His ascent in the recruiting ranks wasn’t nearly as quick as his first step.

Few knew who he was before last season. Some still don’t, as Montgomery, who holds a 4.2 grade-point average, has yet to garner offers from bigger schools, though, in Maceranka’s eyes, “there’s no better receiver in the county.”

“He’s like the best kept secret,” said Russell Carr, a former Division I player who has trained Montgomery since his sophomore year.

Montgomery has always been one of the smallest players on the field, since he started playing at age six.

He was born 10 weeks premature, at 2 pounds, 15 ounces. He stayed in the Saddleback Hospital Neonatal unit for eight weeks.

“It’s a miracle that he’s even here,” Marcee’ said. “We didn’t even know if this kid was going to walk or be able to see or do anything.”

Montgomery started out at running back, but his Pop Warner coach switched him to receiver in seventh grade, reasoning he wasn’t big enough to be a running back. The same concerns would follow him at receiver when he arrived at Laguna Hills as a freshman.

“My size has no effect on my playing abilities,” Montgomery said. “I’d rather have speed over height any day.”

Still, he had to develop physically, playing for Laguna Hills’ freshman team. He earned MVP honors.

“He didn’t just show up and all the coaches said, ‘This is a supertar,’ ” said his father, Jeff. “He had to put in work every single year. He had to earn it. He had to prove himself.”

In his sophomore year, Montgomery started on junior varsity and again earned MVP. Midway through the season, he was pulled up to varsity and started on defense. He didn’t contribute as much as he would have liked on offense, he said, due to a hamstring injury.

He had pulled his growth plate away from the bone in his left hip, causing pain whenever he would move his leg, even in doing something as simple as sitting in class. Enduring physical therapy three days a week for six months, Montgomery doubted if he would be able to return with the same speed.

But he kept working, sometimes training with Carr in pouring rain. Carr, standing under an umbrella with Jeff, called out to Logan who was running sprints: “Logan, do you want to shut it down?”

Not a chance. Montgomery kept going.

Another time, Carr fibbed about Montgomery’s 40-yard dash time, telling Montgomery he ran a 4.78 when he actually ran a 4.48. Montgomery was so mad he went to the gym every day thereafter, posting a 4.45 showing soon thereafter (he’d break that mark at the UCLA camp).

“I just kept telling him, ‘let the cream rise to the top,’ ” Carr said. “Just keep putting in the work. It’s going to pay off.’ ”

In his junior year, Montgomery broke through against Woodbridge with three touchdowns, including a 92-yard kickoff return for a TD, an 85-yard interception return for a TD, and a 52-yard scoring reception.

“Once he got that opportunity to catch a few passes, he seized the moment,” Jeff said. “He just exploded.”

Over the season, Montgomery totaled 14 touchdowns and 1,868 all-purpose yards. He made 27 catches for 770 yards (29.0 ypc avg.), three interceptions (two were returned for TDs) and 105 total tackles on defense.

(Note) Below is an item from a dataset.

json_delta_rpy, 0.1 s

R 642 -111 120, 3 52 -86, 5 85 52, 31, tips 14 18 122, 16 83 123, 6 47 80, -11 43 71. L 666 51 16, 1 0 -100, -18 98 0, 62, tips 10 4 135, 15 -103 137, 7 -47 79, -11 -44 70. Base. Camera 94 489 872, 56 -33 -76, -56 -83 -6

He made the All-County team (third-team all-purpose), all-league first-team offense, and was named team MVP.

Yet after not receiving any offers by the end of the season, he had to stay patient. He competed for OC Elite from January to May of this year, facing some of the top defensive backs in the nation, such as Mission Viejo’s Olaijah Griffin.

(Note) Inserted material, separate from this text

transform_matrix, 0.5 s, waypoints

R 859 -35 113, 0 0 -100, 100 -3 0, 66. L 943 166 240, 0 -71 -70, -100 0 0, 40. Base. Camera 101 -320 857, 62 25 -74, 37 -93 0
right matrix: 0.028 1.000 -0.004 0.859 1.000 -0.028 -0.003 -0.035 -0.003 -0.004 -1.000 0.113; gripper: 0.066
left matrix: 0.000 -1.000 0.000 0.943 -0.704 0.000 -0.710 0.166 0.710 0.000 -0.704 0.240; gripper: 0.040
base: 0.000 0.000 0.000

He received his first offer from Cornell in March, snowballing to 15 more — something he never expected.

“I’m blown away by that,” said Montgomery, selected as one of Laguna Hills’ team captains this season.

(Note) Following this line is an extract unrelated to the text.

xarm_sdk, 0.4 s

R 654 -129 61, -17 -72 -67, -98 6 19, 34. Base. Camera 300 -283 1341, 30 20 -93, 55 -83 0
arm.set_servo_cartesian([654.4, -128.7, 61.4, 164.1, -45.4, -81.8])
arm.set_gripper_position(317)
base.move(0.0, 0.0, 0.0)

But he isn’t satisfied. In his spare time he watches game film on his iPhone, observing how receivers move, how they run routes.

His biggest goal is his team’s improvement. Laguna Hills went 1-9 his sophomore year. Last year, the team went 8-4 and finished tied for second place in the Sea View League. Montgomery hopes the upward trend continues.

“We’re trying to be the best we can be,” Montgomery said. “We’ll see what happens. We gotta put in the work. We can’t just expect it to happen.”